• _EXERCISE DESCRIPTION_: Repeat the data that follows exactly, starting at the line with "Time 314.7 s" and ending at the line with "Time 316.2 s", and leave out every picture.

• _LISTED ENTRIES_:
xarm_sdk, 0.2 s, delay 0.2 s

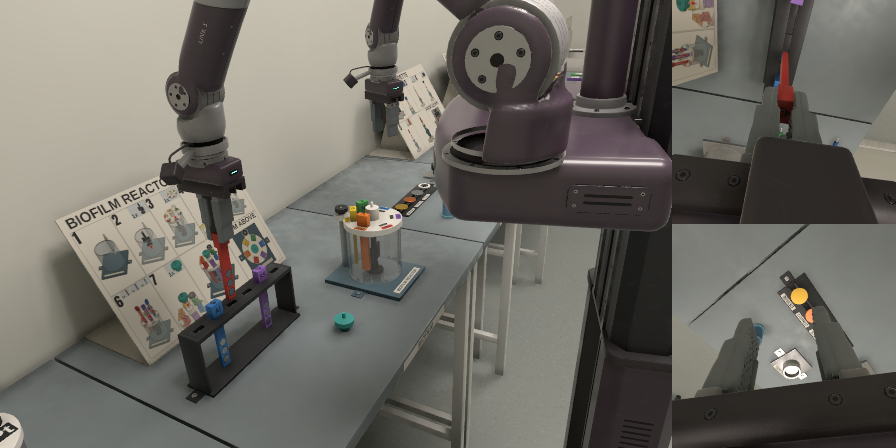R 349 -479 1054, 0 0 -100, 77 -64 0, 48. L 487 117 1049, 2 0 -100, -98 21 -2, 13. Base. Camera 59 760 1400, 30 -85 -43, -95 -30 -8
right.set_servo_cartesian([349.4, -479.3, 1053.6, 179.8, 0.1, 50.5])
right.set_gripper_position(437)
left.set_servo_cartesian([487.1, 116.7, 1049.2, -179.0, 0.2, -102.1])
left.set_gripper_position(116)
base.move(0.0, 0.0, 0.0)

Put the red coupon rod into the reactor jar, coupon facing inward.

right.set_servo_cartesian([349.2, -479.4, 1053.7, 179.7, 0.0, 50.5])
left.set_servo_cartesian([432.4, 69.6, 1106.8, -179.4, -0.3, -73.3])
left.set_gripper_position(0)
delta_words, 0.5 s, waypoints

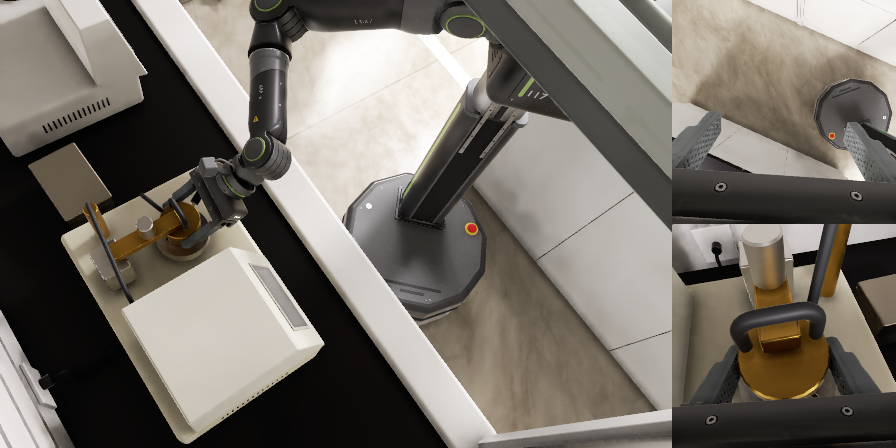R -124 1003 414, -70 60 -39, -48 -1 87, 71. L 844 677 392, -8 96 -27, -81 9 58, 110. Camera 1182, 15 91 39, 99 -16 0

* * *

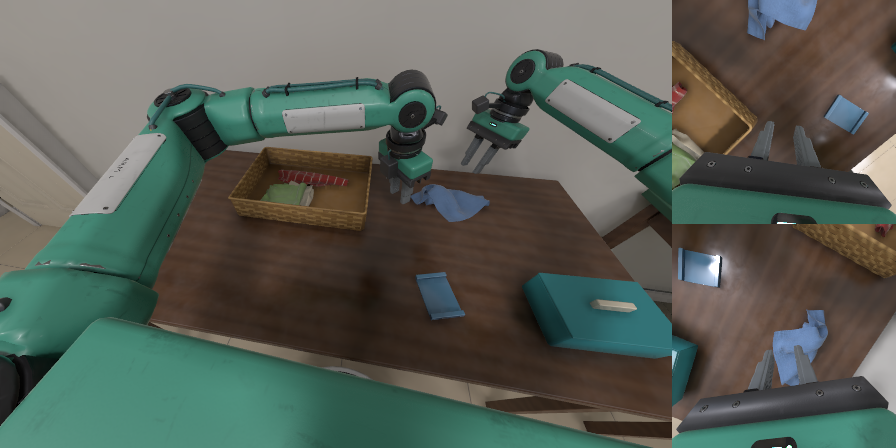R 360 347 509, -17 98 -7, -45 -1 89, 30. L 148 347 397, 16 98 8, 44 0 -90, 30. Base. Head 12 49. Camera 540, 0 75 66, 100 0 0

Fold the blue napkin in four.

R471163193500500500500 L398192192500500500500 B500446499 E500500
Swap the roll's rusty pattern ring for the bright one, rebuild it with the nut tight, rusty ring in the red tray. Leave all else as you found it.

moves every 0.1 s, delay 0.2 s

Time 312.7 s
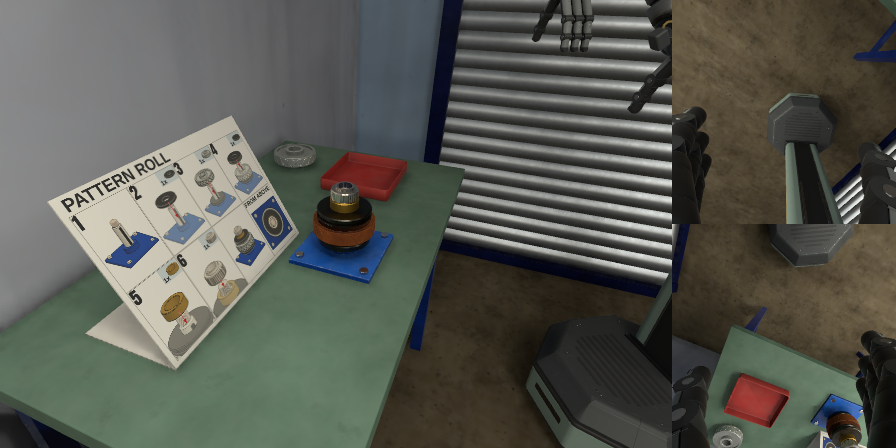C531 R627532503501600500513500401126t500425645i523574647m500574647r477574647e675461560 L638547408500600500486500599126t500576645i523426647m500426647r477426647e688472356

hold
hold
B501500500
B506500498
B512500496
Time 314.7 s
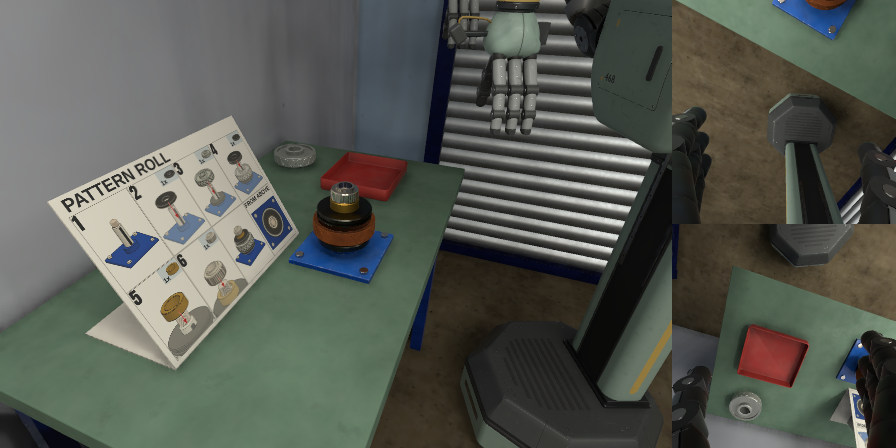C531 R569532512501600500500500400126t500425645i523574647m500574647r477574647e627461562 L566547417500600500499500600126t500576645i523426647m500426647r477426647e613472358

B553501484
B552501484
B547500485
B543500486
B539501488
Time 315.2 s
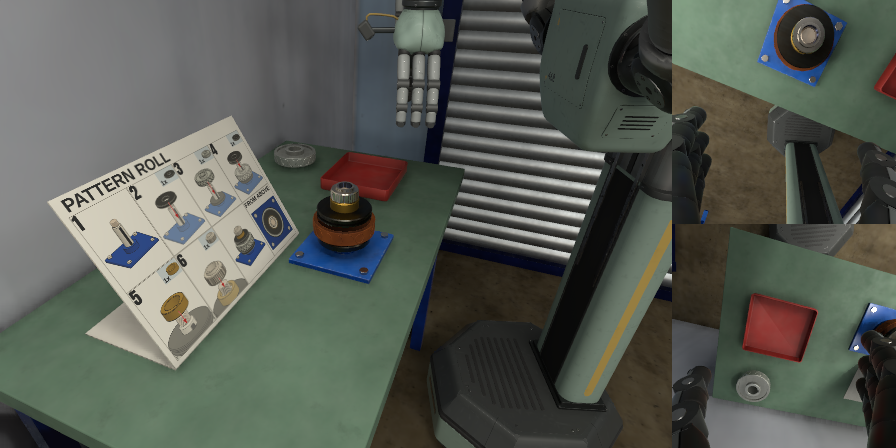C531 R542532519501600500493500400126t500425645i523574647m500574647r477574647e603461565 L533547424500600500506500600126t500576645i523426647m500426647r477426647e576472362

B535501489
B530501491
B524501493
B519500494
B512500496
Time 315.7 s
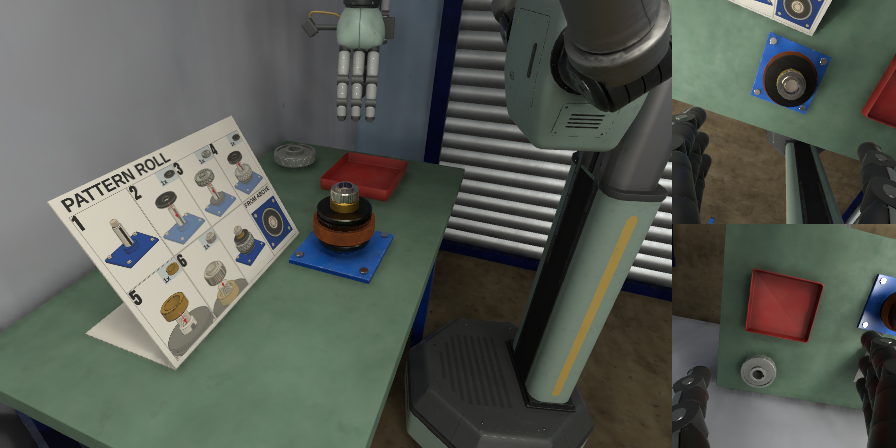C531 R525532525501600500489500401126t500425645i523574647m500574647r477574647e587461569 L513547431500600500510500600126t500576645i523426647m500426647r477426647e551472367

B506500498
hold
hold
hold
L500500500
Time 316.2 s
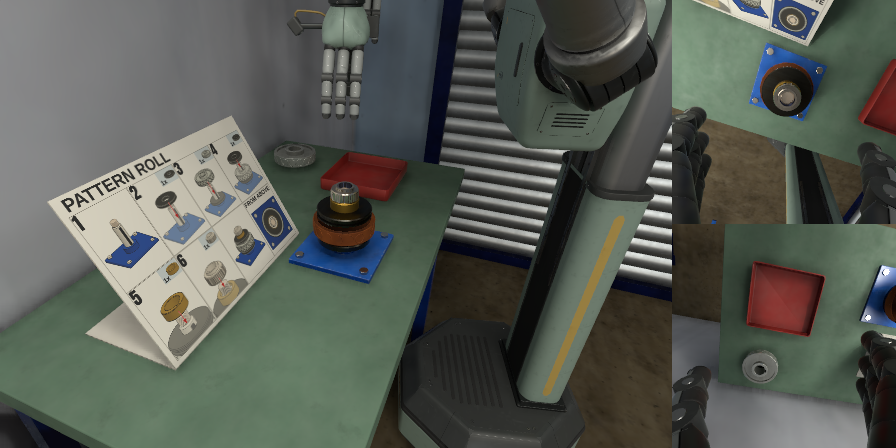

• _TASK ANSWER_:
Time 314.7 s
C531 R569532512501600500500500400126t500425645i523574647m500574647r477574647e627461562 L566547417500600500499500600126t500576645i523426647m500426647r477426647e613472358

B553501484
B552501484
B547500485
B543500486
B539501488
Time 315.2 s
C531 R542532519501600500493500400126t500425645i523574647m500574647r477574647e603461565 L533547424500600500506500600126t500576645i523426647m500426647r477426647e576472362

B535501489
B530501491
B524501493
B519500494
B512500496
Time 315.7 s
C531 R525532525501600500489500401126t500425645i523574647m500574647r477574647e587461569 L513547431500600500510500600126t500576645i523426647m500426647r477426647e551472367

B506500498
hold
hold
hold
L500500500
Time 316.2 s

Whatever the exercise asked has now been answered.